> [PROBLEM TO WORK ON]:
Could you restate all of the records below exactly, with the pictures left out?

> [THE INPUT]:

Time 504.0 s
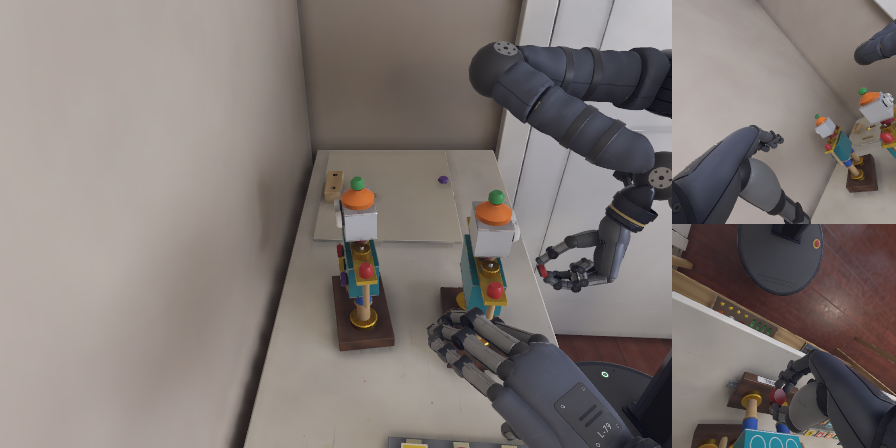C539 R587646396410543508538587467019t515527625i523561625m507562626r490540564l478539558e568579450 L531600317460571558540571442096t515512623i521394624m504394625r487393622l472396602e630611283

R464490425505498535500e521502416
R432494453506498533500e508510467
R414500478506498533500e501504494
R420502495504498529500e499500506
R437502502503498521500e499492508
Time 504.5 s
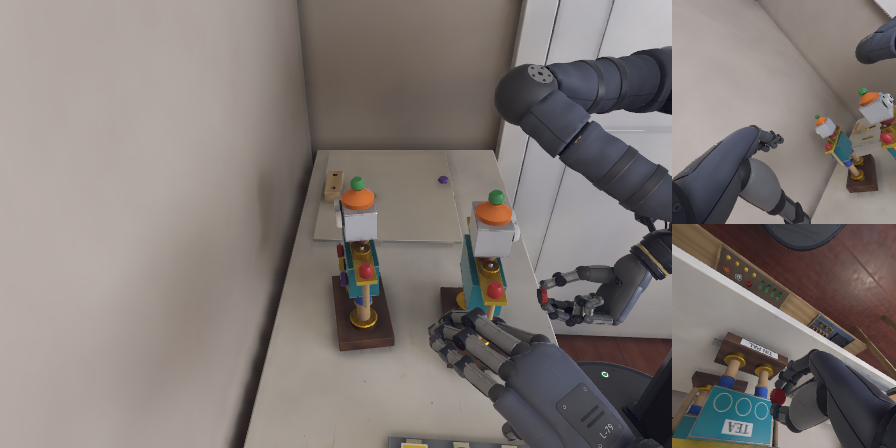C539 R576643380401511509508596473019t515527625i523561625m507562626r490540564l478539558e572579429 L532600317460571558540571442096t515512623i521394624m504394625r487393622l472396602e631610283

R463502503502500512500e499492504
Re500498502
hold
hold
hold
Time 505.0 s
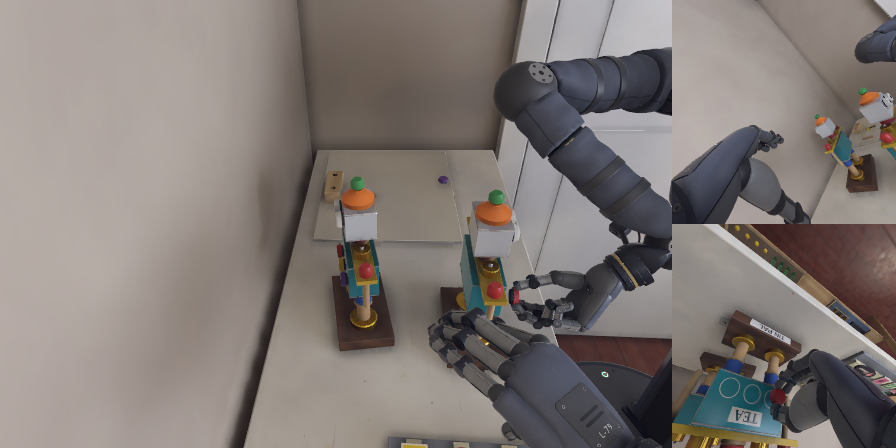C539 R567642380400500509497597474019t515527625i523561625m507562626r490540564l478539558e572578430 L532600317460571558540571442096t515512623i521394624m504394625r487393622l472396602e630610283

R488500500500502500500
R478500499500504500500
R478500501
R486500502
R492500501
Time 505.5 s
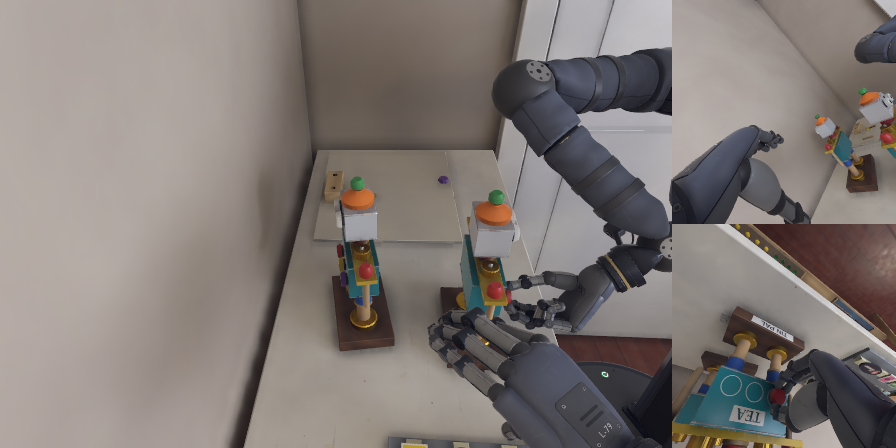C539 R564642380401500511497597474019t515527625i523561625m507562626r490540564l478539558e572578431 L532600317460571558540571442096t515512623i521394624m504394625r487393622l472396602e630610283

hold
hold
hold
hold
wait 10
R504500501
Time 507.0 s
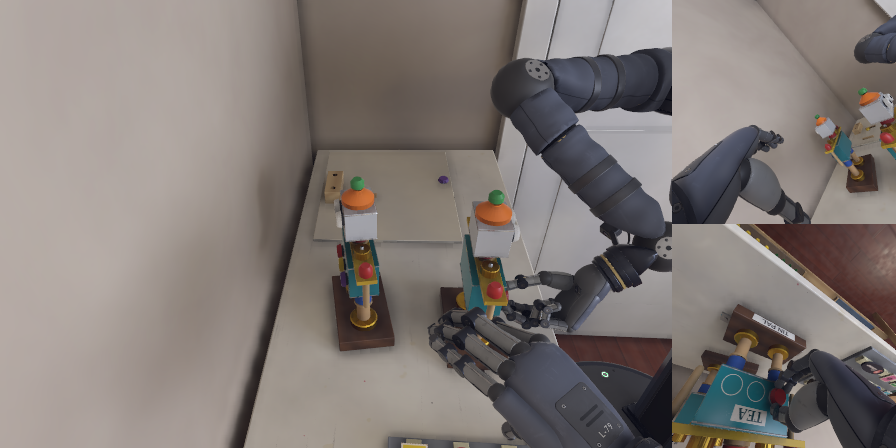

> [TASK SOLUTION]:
Time 504.0 s
C539 R587646396410543508538587467019t515527625i523561625m507562626r490540564l478539558e568579450 L531600317460571558540571442096t515512623i521394624m504394625r487393622l472396602e630611283

R464490425505498535500e521502416
R432494453506498533500e508510467
R414500478506498533500e501504494
R420502495504498529500e499500506
R437502502503498521500e499492508
Time 504.5 s
C539 R576643380401511509508596473019t515527625i523561625m507562626r490540564l478539558e572579429 L532600317460571558540571442096t515512623i521394624m504394625r487393622l472396602e631610283

R463502503502500512500e499492504
Re500498502
hold
hold
hold
Time 505.0 s
C539 R567642380400500509497597474019t515527625i523561625m507562626r490540564l478539558e572578430 L532600317460571558540571442096t515512623i521394624m504394625r487393622l472396602e630610283

R488500500500502500500
R478500499500504500500
R478500501
R486500502
R492500501
Time 505.5 s
C539 R564642380401500511497597474019t515527625i523561625m507562626r490540564l478539558e572578431 L532600317460571558540571442096t515512623i521394624m504394625r487393622l472396602e630610283

hold
hold
hold
hold
wait 10
R504500501
Time 507.0 s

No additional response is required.